“What?”
“I am ready to have sex with you, Anthony.”
He froze. Blinking rapidly, opening and shutting his mouth over and over, searching for something to say. Taking a deep breath and a step back, he stuttered, “Are you sure, Ian? Because… well, if you only want to for me, then we should wait. I don’t want to if you only want to for me.”
“Anthony, I love to make you happy. Your smile lights up my world. When you are happy, I am happy. But right now, there is nothing I want more than to be yours. Exclusively. I love you. It took me thirteen years to realize it, but I love you and I want this. I want you.”
I couldn’t believe my luck. The most beautiful person on the planet wanted to be mine. I had waited over half my life for this. For Ian. He loved me, and wanted me to be happy. Damn. He was so damn sexy, staring me down with the most precious jewels in the world. His icy blues sent shivers down my spine. My second brain took control of the situation. I pushed Ian against the wall, planting butterfly kisses on the top of his head. I know I call his haircut stupid. But it’s so damn sexy. It suits him better than it would anyone else. I couldn’t imagine him any other way. I trailed kisses down the side of his head, his closed eyes, and his button nose. Then I got more forceful. I was feeling the familiar traveling heat, as I always did, even seeing Ian. By this time, I would be pulling my knees to my chest, so he wouldn’t see my embarrassing problem. But today, there was no hiding. Everything happening was expected of boyfriends. At least I think that is what we are. I couldn’t remember. Shit. I can’t remember anything. Not even my name. Everything on my mind was Ian. All I could focus on was the feeling of him pressed against me. His soft skin underneath my lips. His hot breath, his cool scent.
He groaned, “Anthony….”
I buried my face in his hair, taking a deep breath. It smelled warm, like soft, clean sheets, but cool, sharp, like a winter night. All of it together was just Ian. Shit. There goes my name again. Whatever. I’ll remember later. He wrapped his arms around my neck. I felt a drowsy contentment spread through me. He smiled, dropping his left hand down. He lightly pressed against my hard dick. I couldn't help it. I scream-groaned. My eyes prematurely rolled back in my head. I felt the throes of my orgasm grow stronger and we haven't even started sex.
“Which bed?”
I had my fingers on his crotch, and he wanted to decide on what bed? I had thought we would just decide when we got to whatever bedroom was first. I took his hand, led him down the hall, to…Ant’s room.
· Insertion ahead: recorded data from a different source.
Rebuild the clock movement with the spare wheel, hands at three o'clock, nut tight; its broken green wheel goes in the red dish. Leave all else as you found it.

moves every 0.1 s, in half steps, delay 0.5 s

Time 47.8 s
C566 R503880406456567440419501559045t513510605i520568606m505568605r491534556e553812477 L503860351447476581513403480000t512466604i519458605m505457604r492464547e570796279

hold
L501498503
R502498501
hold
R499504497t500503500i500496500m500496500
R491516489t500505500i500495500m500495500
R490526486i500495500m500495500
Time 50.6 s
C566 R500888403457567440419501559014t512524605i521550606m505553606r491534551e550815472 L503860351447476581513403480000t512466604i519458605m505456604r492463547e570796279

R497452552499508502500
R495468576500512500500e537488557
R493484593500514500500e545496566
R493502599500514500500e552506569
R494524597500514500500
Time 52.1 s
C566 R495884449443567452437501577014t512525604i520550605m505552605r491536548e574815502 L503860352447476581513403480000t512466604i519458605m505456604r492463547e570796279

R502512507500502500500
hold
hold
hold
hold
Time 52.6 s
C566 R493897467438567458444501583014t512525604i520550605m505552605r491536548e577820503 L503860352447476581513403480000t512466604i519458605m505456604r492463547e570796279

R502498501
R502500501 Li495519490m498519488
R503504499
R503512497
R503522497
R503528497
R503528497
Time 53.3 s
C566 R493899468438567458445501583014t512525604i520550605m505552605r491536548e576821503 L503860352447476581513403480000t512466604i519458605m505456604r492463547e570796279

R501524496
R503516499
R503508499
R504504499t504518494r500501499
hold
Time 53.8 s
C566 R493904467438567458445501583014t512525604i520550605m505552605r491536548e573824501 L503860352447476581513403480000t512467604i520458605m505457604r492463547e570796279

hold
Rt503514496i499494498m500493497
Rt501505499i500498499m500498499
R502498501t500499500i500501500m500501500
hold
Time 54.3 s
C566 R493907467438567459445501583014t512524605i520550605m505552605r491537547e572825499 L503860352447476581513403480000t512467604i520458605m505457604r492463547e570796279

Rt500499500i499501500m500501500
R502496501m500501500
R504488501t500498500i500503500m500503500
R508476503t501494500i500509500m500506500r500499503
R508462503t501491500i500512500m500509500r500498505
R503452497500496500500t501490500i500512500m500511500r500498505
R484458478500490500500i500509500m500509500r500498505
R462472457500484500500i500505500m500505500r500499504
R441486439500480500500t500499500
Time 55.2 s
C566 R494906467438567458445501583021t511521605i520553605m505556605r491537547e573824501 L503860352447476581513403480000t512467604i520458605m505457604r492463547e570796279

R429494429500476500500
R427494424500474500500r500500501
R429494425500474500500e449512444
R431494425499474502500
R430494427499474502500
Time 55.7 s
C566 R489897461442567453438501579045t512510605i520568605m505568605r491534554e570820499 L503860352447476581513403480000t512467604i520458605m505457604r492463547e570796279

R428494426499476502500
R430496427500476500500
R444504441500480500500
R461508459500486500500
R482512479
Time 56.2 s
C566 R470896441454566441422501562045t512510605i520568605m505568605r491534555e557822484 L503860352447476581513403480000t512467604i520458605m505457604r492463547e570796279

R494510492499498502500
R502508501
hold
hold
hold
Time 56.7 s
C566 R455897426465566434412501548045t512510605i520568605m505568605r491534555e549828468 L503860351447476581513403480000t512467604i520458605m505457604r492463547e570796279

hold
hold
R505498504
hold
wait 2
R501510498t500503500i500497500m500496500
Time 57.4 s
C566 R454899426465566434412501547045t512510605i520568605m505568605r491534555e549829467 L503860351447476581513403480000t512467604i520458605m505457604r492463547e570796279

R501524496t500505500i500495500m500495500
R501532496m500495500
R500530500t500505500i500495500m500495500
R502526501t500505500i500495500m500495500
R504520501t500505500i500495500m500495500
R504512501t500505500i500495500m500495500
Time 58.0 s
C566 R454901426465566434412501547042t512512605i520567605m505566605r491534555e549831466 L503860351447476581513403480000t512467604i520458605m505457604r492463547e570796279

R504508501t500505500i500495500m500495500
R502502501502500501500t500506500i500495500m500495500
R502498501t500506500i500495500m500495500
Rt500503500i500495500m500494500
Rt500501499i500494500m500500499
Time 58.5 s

He pulled me into his strong arms, took me in for a kiss. I hugged him, feeling his rapid pulse against mine. He crushed his face against mine, rubbing his soft, wet tongue along my bottom lip, bit down on it. A brush of euphoria tickled through my body. He broke the kiss for a moment, to yank his shirt over his head. His hair stood on edge, creating an unbelievably sexy bedhead look. His bronzed, perfectly proportioned chest exposed, he kissed me again, and commanded,
“Shirt off. Now.” In my anxiety, my fingers shook. I had been shirtless in front of Anthony millions of times, but never as more than friends. Never as... Boyfriends. I could no longer deny this. What we had was magical, much better than any girl. We had history. Our shared love had been fermenting over years. Not sprung from lust. We had both been afraid of ridicule, abandonment. We had both been afraid our feelings weren’t returned. Now we knew they were. I wanted to laugh, remembering how hard I worked to not look “gay” in front of the most gorgeous man I ever met. I couldn’t exactly laugh now, because my face was pretty much occupied. This time, I broke the kiss, I tore my shirt off, and he was the one pouting. He sat on the bed making his adorable puppy face. I joined him and we sat, staring into each other’s eyes. His melted like warm chocolate syrup. With the look in his eyes, I imagined he was looking into my soul. He seemed to love what he saw.
“I love you, Ian.”
“Forever and always, Anthony.”
He stood up again, stripping of his jeans. I noticed he carefully left his boxers on.
“Your turn, bitch.”
I took a deep, inaudible breath. I didn’t want him to know I was nervous. I stood up, quietly saying, “Wanna help me?”
He looked down at me, tantalizing me with what I couldn’t reach.
He kissed me roughly, fiercely, protectively. I felt his hands lightly breeze down my sides, to the top of my skinny jeans. He fumbled with the button, tore at the zipper. His hands were icy, but they left burning trails of flames on my skin. He pushed me down on the bed, tugging at my jeans, trying to pull them off. The chill of his hands on my ankles, everywhere he touched burned. Finally he got them down to my ankles. Yanking them over my feet, he said, “Last chance to back out.”